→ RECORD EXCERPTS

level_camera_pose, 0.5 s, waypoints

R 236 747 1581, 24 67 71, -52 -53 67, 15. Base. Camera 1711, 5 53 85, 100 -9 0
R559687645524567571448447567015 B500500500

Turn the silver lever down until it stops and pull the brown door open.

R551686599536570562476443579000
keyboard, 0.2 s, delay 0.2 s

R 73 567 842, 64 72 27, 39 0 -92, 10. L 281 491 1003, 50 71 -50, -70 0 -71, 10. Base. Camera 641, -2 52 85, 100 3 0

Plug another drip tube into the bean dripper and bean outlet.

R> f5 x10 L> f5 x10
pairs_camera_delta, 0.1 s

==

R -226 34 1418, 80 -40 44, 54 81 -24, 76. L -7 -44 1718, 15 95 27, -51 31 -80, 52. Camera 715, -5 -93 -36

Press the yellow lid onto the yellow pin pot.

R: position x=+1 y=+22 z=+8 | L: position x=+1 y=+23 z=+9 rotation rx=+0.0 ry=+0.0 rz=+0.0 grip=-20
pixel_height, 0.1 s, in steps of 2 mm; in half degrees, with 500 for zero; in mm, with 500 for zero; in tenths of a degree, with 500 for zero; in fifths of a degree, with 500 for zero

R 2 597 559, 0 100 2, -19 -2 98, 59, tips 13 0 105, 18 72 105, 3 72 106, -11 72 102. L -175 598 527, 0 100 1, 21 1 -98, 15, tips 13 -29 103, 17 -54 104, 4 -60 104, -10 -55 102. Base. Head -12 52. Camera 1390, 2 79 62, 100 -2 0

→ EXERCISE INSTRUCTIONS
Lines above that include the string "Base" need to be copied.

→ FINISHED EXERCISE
R 236 747 1581, 24 67 71, -52 -53 67, 15. Base. Camera 1711, 5 53 85, 100 -9 0
R 73 567 842, 64 72 27, 39 0 -92, 10. L 281 491 1003, 50 71 -50, -70 0 -71, 10. Base. Camera 641, -2 52 85, 100 3 0
R 2 597 559, 0 100 2, -19 -2 98, 59, tips 13 0 105, 18 72 105, 3 72 106, -11 72 102. L -175 598 527, 0 100 1, 21 1 -98, 15, tips 13 -29 103, 17 -54 104, 4 -60 104, -10 -55 102. Base. Head -12 52. Camera 1390, 2 79 62, 100 -2 0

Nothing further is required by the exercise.